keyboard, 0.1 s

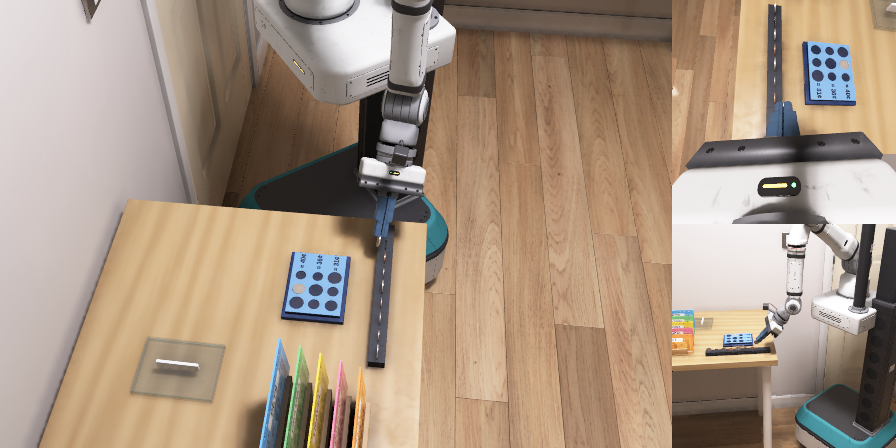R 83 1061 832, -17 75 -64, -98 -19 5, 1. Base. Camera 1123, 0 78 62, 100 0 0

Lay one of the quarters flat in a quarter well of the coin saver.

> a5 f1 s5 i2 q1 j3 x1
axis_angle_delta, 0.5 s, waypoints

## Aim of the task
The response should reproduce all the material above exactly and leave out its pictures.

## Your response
keyboard, 0.1 s

R 83 1061 832, -17 75 -64, -98 -19 5, 1. Base. Camera 1123, 0 78 62, 100 0 0

Lay one of the quarters flat in a quarter well of the coin saver.

> a5 f1 s5 i2 q1 j3 x1
axis_angle_delta, 0.5 s, waypoints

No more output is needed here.